In the first 28 days-of-live intrauterine and perinatal infections are the major causes of neonatal death (Lehtonen et al. 2017). Neonatal Herpes Simplex Virus (HSV) infection is uncommon, deadly and caused by an enveloped virus of the Herpesviridae family (Basinger et al. 2019; Curry et al. 2006; Goldsmith 2014; Laue 2010; Motorna et al. 2018; Newcomb et al. 2017; Ramgopal et al. 2020; Roingeard 2008; Roingeard et al. 2019). HSV type 1 (HSV-1) causes 25–30% of the neonatal herpetic infections and leads to devastating diseases with potential poor outcomes. Infants acquire viruses during intrauterine, peripartum or postpartum periods, from a parent or caregivers. Neonates with HSV disease are classified in three groups: skin-eye-mouth, central nervous system (CNS), and disseminated disease. This classification is clinically relevant because it is predictive of neurodevelopmental outcome and mortality of the disease. Herpes Viruses, unlike Hepatitis Viruses, are not hepatotropic but may cause hepatitis, even if rarely (Noor et al. 2018). Most cases of HSV hepatitis rapidly progress to fulminant hepatic failure which can be fatal before both diagnosis and transplantation. Nowdays, although the pathogenesis of HSV hepatitis is not fully understood, it has high mortality rate and severe complications (Basinger et al. 2019; Noor et al. 2018; Then et al. 2019; Tosone et al. 2018). Clinical suspicion for neonatal HSV infection warrants immediate initiation of appropriate antiviral therapy with specific agents that dramatically improve clinical outcomes with manageable toxicity. For babies with disseminated and CNS disease, death is usually due to severe coagulopathy and extensive hepatic/pulmonary involvement despite the availability of therapy (McPherson 2020). This makes the early identification of HSV infection essential in improving outcomes and potentially preventing mortality (Then et al. 2019). We report a male neonate suspected with a metabolic/mitochondrial disease and multi-organ involvement who developed a fulminant hepatic failure and disseminated coagulopathy secondary to HSV-1 infection. The diagnosis was made postmortem demonstrating HSV in liver tissue by transmission electron microscopy (TEM) and detecting retrospectively HSV-1 specific antigens by immunohistochemistry (IHC).

2 Case Presentation

A male patient was born at term from dystocic delivery with the aid of vacuum extractor.
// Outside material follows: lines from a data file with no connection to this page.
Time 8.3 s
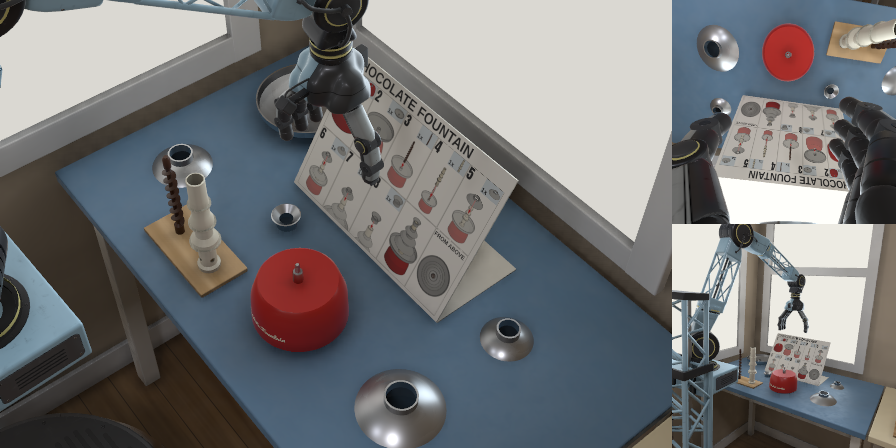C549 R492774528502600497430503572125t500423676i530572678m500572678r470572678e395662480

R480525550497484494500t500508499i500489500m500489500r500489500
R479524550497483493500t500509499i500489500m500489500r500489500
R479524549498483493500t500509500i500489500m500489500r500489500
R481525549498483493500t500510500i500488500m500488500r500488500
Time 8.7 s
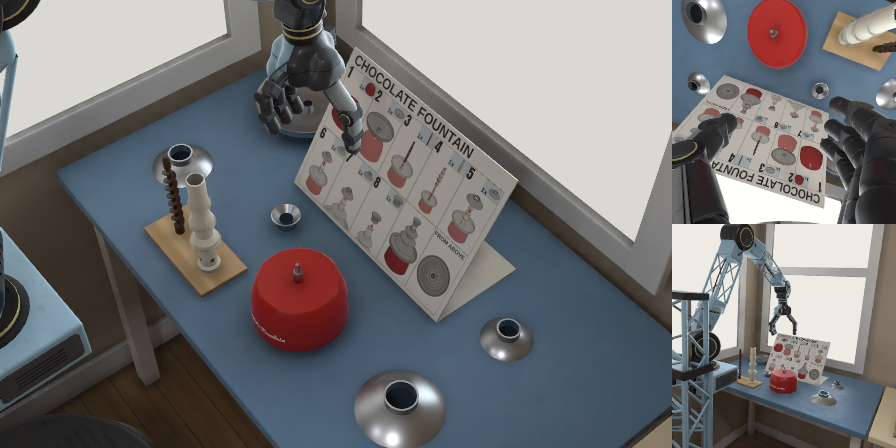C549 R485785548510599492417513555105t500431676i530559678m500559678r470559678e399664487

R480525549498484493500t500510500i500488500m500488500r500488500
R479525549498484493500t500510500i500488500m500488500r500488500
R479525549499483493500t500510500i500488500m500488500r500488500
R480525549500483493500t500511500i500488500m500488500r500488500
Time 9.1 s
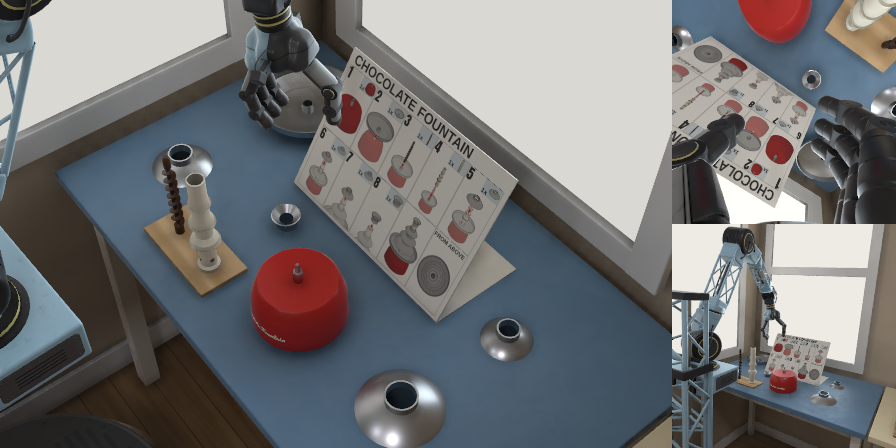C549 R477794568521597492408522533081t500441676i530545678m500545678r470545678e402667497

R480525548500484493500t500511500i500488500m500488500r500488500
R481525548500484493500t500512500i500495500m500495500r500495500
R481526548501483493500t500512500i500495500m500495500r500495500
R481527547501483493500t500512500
Maternal pregnancy was normal with negative maternal serology (Cytomegalovirus, Toxoplasma gondii, HIV, Treponema pallidum, Rubella Virus, Hepatitis C Virus) and vagino-rectal swab (Streptococcus Agalactiae). He presented transient newborn respiratory distress responsive to nasal Continuous Positive Airway Pressure (nCPAP), a mild jaundice and a normal neonatal screening (Table 1) with negative Guthrie test, so he was discharged. On the third day of life, he was hospitalized at the Neonatology Unit (NU) of the birth point, due to hyperbilirubinemia (no laboratory data) and treated, until resolution, with phototherapy for 28 h. He was discharged on the fourth day of life in stable conditions and breastfed.

Table 1 Neonatal screening tests routinely done in the Neonatology and Neonatal Intensive Care Unit in S. Anna Hospital, Ferrara, Italy

On the tenth day of life he was readmitted to hospital because of irritability, axial hypotonia, cyanosis and focal seizure activity and exposed to a broad-spectrum antibiotic therapy. In a few hours, his clinical conditions dramatically worsened with impaired respiratory and cardiac function and oliguria. Laboratory tests showed: metabolic acidosis, coagulopathy, hyperammonemia, hypertransaminasemia, ketotic hypoglycemia (Table 2). The patient was transferred at our Pediatric Intensive Care Unit (PICU) where he arrived in profoundly serious conditions (Table 2); the PEdiatric Logistic Organ Dysfunction (PELOD) score was critical equal to 22.7. Supportive care was immediately started with metabolic correction measures, mechanical ventilation, inotrope (VIS first 24 h = 60), peritoneal dialysis after insertion of Tenckhoff catheter and blood products transfusion. Plasma amino acidogram showed a generalized elevation of all amino acids and plasma acylcarnitines determination showed minimal elevation of C2-C4-C8-C10. Hepatotropic virus (Epstein Barr Virus, Parvovirus, Cytomegalovirus) serology was negative. However, all treatments proved ineffective and the patient died 48 h after admission. Muscle and skin biopsies and DNA sample were taken in perimortem, with informed consent from parents, as usual in children with metabolic disease with not defined etiology. Autopsy was then performed.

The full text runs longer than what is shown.